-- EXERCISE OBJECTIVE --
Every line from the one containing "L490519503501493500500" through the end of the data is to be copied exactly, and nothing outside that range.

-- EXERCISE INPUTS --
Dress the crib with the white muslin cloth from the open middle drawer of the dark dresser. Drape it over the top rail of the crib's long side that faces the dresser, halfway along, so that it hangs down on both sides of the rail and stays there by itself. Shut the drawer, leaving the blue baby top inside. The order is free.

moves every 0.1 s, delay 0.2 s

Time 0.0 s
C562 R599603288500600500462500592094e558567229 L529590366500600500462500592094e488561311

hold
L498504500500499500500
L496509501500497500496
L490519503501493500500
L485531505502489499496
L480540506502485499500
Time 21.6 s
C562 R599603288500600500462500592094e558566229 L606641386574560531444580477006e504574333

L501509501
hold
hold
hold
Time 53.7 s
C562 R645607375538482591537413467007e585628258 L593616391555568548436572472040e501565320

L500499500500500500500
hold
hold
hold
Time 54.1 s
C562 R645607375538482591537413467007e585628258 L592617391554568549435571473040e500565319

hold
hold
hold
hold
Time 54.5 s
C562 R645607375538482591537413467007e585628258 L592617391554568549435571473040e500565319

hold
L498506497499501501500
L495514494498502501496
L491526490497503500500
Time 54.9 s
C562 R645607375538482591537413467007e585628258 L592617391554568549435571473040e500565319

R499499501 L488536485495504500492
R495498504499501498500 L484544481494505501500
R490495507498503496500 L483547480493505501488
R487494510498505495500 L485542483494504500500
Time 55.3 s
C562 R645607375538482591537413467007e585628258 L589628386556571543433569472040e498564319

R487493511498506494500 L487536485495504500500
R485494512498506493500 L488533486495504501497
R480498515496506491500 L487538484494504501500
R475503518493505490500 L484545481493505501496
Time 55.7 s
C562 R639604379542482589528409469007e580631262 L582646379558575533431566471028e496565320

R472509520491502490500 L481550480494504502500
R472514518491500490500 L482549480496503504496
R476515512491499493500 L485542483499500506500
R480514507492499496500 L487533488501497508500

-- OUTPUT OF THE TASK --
L490519503501493500500
L485531505502489499496
L480540506502485499500
Time 21.6 s
C562 R599603288500600500462500592094e558566229 L606641386574560531444580477006e504574333

L501509501
hold
hold
hold
Time 53.7 s
C562 R645607375538482591537413467007e585628258 L593616391555568548436572472040e501565320

L500499500500500500500
hold
hold
hold
Time 54.1 s
C562 R645607375538482591537413467007e585628258 L592617391554568549435571473040e500565319

hold
hold
hold
hold
Time 54.5 s
C562 R645607375538482591537413467007e585628258 L592617391554568549435571473040e500565319

hold
L498506497499501501500
L495514494498502501496
L491526490497503500500
Time 54.9 s
C562 R645607375538482591537413467007e585628258 L592617391554568549435571473040e500565319

R499499501 L488536485495504500492
R495498504499501498500 L484544481494505501500
R490495507498503496500 L483547480493505501488
R487494510498505495500 L485542483494504500500
Time 55.3 s
C562 R645607375538482591537413467007e585628258 L589628386556571543433569472040e498564319

R487493511498506494500 L487536485495504500500
R485494512498506493500 L488533486495504501497
R480498515496506491500 L487538484494504501500
R475503518493505490500 L484545481493505501496
Time 55.7 s
C562 R639604379542482589528409469007e580631262 L582646379558575533431566471028e496565320

R472509520491502490500 L481550480494504502500
R472514518491500490500 L482549480496503504496
R476515512491499493500 L485542483499500506500
R480514507492499496500 L487533488501497508500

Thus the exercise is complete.